Have you ever been chatting or gaming on
Discord when the server suddenly goes completely down? Completely stressful, am I right? I have been there, as a mod it can be really stressful. Of course, you can solve down time and pull off a container mod in complete control. Here is how I do it.
Look For Early Signs
Spotting problems early is the best approach.
Servers typically provide subtle alerts prior to crashing. Keep an eye on:
•
Bots behaving oddly – If there are sudden errors, it usually indicates a problem.
•
Slow server performance – If you happen to have more than one user trying to connect at the same time, your server will start to slow down.
•
Maintenance notifications – Discord will sometimes announce planned downtime.
If you pay attention to early signs, you will have the opportunity to reload or act. Have you ever seen the
“Server Status: Partial Outage” notification? That is a sign it is time to investigate.
Tell Others ASAP
When there is downtime, silence is the worst. Users will panic if they don't know what is going on. I always:
- Post a short update in a popular channel
- Keep message friendly and honest, ie "Hey everyone, we're having issues with the server. We are fixing it!"

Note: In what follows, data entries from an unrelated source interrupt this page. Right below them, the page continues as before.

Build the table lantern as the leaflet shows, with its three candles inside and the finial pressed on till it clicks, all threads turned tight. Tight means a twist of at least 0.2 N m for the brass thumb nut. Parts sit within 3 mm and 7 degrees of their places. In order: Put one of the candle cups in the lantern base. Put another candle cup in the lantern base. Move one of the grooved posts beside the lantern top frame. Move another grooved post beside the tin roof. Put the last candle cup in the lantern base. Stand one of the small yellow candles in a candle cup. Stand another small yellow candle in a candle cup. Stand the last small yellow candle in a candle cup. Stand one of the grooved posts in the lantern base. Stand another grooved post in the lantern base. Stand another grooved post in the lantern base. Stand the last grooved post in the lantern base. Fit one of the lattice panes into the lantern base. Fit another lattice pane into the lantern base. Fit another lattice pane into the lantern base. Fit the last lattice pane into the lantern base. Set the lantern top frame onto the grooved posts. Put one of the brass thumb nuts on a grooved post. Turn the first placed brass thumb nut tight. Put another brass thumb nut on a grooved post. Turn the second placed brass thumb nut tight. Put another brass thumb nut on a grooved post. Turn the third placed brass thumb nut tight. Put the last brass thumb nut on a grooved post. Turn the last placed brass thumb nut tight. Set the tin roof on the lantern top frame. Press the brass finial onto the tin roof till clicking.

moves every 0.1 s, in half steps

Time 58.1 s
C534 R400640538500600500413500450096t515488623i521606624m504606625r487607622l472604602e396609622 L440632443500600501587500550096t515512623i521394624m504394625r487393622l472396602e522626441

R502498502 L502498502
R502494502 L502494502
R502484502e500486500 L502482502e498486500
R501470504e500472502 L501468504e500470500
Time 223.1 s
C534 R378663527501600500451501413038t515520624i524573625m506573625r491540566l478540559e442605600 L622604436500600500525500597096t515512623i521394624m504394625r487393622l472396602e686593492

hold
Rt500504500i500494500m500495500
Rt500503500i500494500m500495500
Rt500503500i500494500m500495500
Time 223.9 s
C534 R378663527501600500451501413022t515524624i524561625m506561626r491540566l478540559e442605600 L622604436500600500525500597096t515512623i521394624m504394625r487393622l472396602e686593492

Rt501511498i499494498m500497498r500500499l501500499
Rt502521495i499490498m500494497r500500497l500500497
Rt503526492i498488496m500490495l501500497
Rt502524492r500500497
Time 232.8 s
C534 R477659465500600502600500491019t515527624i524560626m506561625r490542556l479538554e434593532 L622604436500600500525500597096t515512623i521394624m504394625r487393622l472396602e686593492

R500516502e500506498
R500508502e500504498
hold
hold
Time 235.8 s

- Use status bots or pinned messages for updates.
People value honesty. A simple message can go a long way.
Stay Calm!
Mods, please stay calm! Don't panic? Things will get worse. First off, here's what I do:
•
Delegate - Have one person check messages, one person check bots, and someone else can just monitor server status.
•
Have backups - If you have other bots, or another admin account, it will help when things go sideways more than once (and if you're in the right headspace to sort that).
•
Note your incidents - Write in moderation log what happened so that next time you don't have to rely on your wits to figure it out.
You shouldn't have to do everything by yourself - it's really useful to have a team to assist you to plan your moderation.
Learn For Next Time
After the server is back to normal, take time to decompress and review the incident:
- Was this issue preventable?
- Which tools or bots failed?
- How can we improve next time?
Keeping a log of your downtimes will aid in your response in the future.